History is an exciting story about the real adventures of heroes, villains and people who are a little bit of both. But most children never find that out.
Children often complain that history is nothing but a bunch of boring facts, which they learn, write down on a test and then forget as soon as the test is over. "What's the point?" they ask.
Now, I can't see anything wrong with learning that Vasco Nunez de Balboa crossed the Isthmus of Panama and "discovered" the Pacific Ocean. But it's true that these facts are not especially interesting, or memorable, unless you know some of the story behind them - for instance, that Balboa and his men slogged through the steamy jungles of Panama and found another ocean where Europeans had no idea there was one. (They thought they'd already crossed the ocean separating Europe and China.)

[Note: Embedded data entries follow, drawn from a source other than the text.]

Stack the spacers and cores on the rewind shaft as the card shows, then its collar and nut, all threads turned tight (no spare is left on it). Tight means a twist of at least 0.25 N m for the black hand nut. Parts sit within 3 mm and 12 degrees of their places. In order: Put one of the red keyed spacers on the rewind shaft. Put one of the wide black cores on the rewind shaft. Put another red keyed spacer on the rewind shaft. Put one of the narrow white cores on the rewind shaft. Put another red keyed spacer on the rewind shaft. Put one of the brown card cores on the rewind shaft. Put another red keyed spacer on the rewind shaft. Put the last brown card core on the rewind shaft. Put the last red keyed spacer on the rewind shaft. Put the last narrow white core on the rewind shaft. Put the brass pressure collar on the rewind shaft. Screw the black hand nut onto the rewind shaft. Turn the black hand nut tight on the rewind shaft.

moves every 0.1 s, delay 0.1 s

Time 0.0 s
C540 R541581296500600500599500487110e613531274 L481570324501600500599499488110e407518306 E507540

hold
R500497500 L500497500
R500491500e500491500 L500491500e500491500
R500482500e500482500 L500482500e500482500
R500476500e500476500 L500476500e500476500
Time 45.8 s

History is an exciting story -- and often not a pleasant one -- about the real-life adventures of heroes, villains and people who are a little bit of both. Unfortunately, most children would never know that because the history textbooks they read are not written by story tellers, and the texts are so crammed with details that it's hard to follow what's going on -- or to care about it in the least.
Joy Hakim, a former teacher and journalist, understands these problems, and she's written a new ten-volume history of the U.S. called The History of Us, for children ages 8 to 13. Hakim's history is wonderfully vivid and engaging, but it is more. Kids who read these books will get a grounding in U.S. history and the often difficult process by which we became a nation. They will also find out a lot about how to think about and understand the past.
Hakim's first volume, The First Americans, which is the only one published thus far, begins with the appearance of the original settlers -- the ones who crossed the Bering Straits while woolly mammoths still roamed what would become the U.S. (We were all, Hakim remarks, once immigrants.) After talking about the peoples who inhabited this country before the Europeans appeared, she goes on to tell the grim but fascinating story of how the Europeans conquered the Americans.
Hakim is terrific at making a historical situation present to the imagination. Here's how she describes Cortez's wonder and admiration for the Aztec capital -- which he was soon to destroy:
As he nears the city he rubs his eyes. He can hardly believe what he sees. Tenochtitlan is more beautiful than any city on earth, he says. It is an island, five miles square, surrounded by a glistening lake [that] .... shines turquoise in the morning sun. Houses and public buildings are chalk-white or earth-red. Some are gilded, as if made of the gold the Spaniards covet.
Hakim does not flinch from presenting some of the most troubling things about our early history -- like the brutal fact that the conquerors of the Americans enslaved the people they found living here, and , when these people died off or wouldn't work, imported African slaves to take their place. In the past, historians --especially those writing for children -- would have glossed over all this. These days, some people say that this troubling record shows the rottenness of our whole civilization -- from the beginning. Hakim is neither squeamish nor politically correct. She presents historical facts as something for readers to think and talk about -- and learn from:
Slavery was common everywhere then, and it didn't seem wrong to many people: not to the Portuguese or the Arabs or the Dutch or the Spaniards or the Africans -- who were all involved in selling human beings as slaves
....In America the Aztec Indians practiced blood sacrifices; the Iroquois tortured their captives; the Mound Builders kept slaves. They didn't think that was wrong either.
How could people behave that way? Were they different from us? Not really. Slavery, torture, and religious intolerance have been around for a long time. It is always easy to do and think as everybody else does.
Many good or partly good people, as Hakim points out, have done terrible things to others -- usually in the belief that they were doing good. Does this absolve them from the results of their acts? Hakim does not say it does, but she does tell her readers that one of the uses of history is to enable the present to learn from the mistakes of the past.